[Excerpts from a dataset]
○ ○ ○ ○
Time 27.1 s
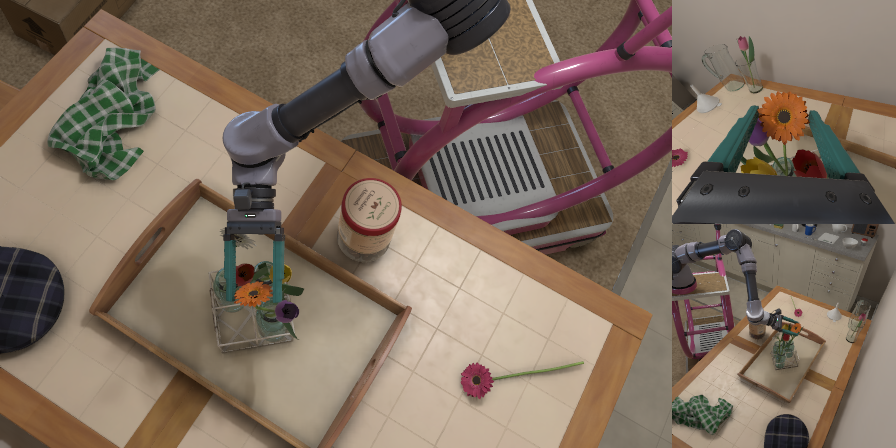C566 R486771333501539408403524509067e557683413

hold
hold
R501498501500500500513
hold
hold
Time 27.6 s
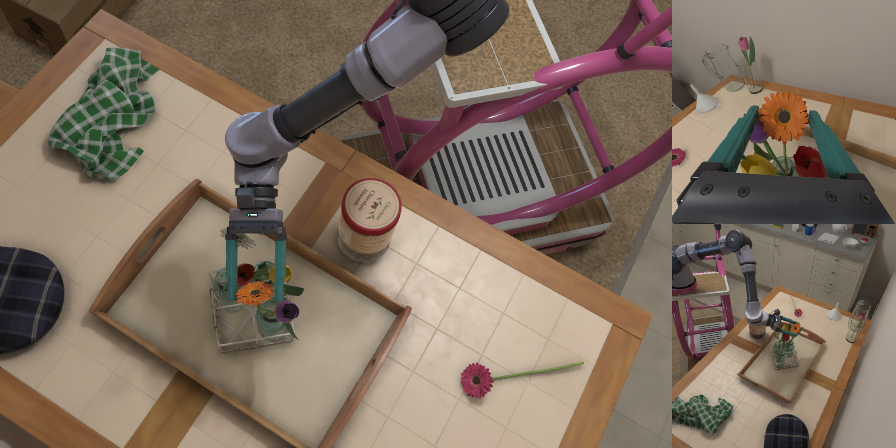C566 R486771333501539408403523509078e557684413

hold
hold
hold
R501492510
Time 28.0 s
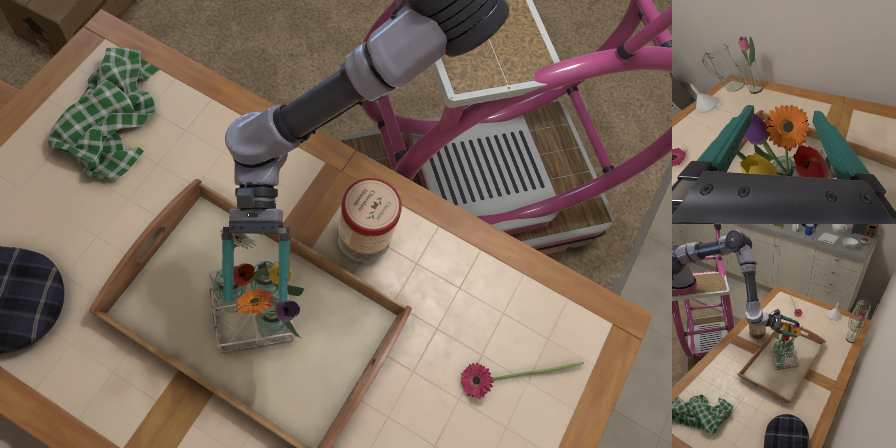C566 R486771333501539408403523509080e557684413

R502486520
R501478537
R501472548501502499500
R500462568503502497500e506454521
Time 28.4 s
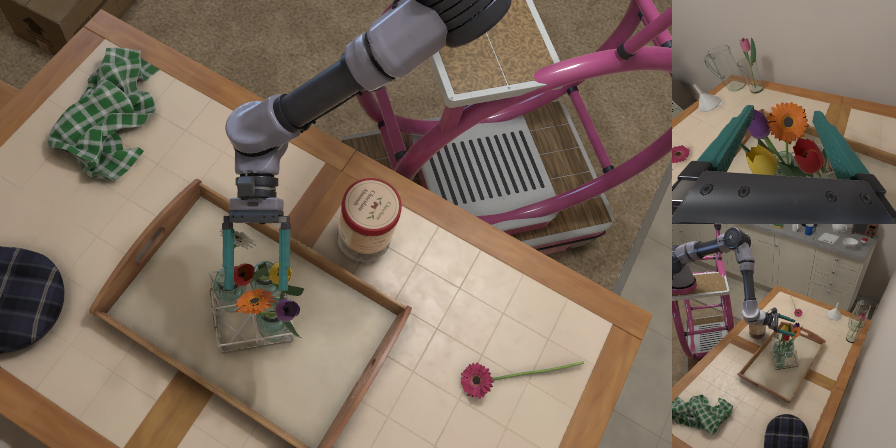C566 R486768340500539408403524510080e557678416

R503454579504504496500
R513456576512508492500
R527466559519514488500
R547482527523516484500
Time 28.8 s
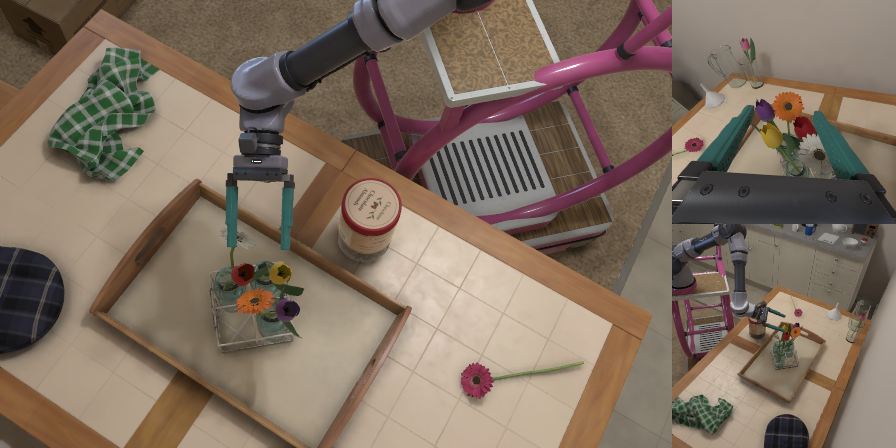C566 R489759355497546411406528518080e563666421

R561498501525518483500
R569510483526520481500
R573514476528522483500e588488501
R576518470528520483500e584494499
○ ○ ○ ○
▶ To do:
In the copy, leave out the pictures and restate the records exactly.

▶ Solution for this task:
Time 27.1 s
C566 R486771333501539408403524509067e557683413

hold
hold
R501498501500500500513
hold
hold
Time 27.6 s
C566 R486771333501539408403523509078e557684413

hold
hold
hold
R501492510
Time 28.0 s
C566 R486771333501539408403523509080e557684413

R502486520
R501478537
R501472548501502499500
R500462568503502497500e506454521
Time 28.4 s
C566 R486768340500539408403524510080e557678416

R503454579504504496500
R513456576512508492500
R527466559519514488500
R547482527523516484500
Time 28.8 s
C566 R489759355497546411406528518080e563666421

R561498501525518483500
R569510483526520481500
R573514476528522483500e588488501
R576518470528520483500e584494499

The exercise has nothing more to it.